How to Prepare Eggs with Avocado:

  1. First, wash the tomatoes thoroughly and cut them into medium-sized cubes. Cut the avocado in half lengthwise using a sharp knife, remove the pit, and set the halves aside. Scoop out the flesh of each avocado half with a spoon, and repeat this process with the second avocado.

  2. In a wide, deep bowl, mash the avocado flesh with a fork and set it aside. Now, prepare the poached eggs by bringing two cups of water and some salt to a boil in a deep pot over medium heat. Add two eggs and cook them for 5 minutes until fully set. Remove the eggs and place them in a small dish.

  3. Next, boil the remaining 4 eggs in a medium-sized pot with 4 cups of water, adding salt and a bit of vinegar. Let the water boil, then add the eggs, cooking them for about 3 minutes. Remove them and set them in another dish.

  4. In a heavy-bottomed pan, heat sunflower oil over medium heat. Once hot, add the sliced mushrooms and ground black pepper. Stir with a wooden spoon until the mushrooms soften and release their water, which should evaporate. Turn off the heat and set the mushrooms aside.

  5. Now, slice the 4 boiled eggs in half lengthwise. Place the mashed avocado in a piping bag fitted with a decorating nozzle. Arrange the arugula on a serving plate and place the halved eggs on top. Pipe some mashed avocado onto the eggs and scatter the diced tomatoes over the plate.

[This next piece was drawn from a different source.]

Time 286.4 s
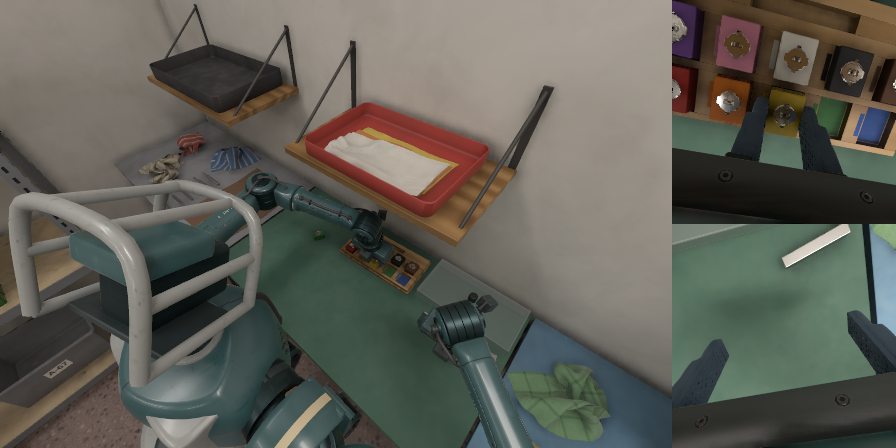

  6. Place the sliced bread or toast on the plate, spread more mashed avocado on top, and carefully place the poached eggs on the bread using a wide spoon.

  7. Finally, garnish the dish with the cooked mushroom slices and pomegranate seeds, and serve immediately.

Enjoy your flavorful and nutritious eggs with avocado!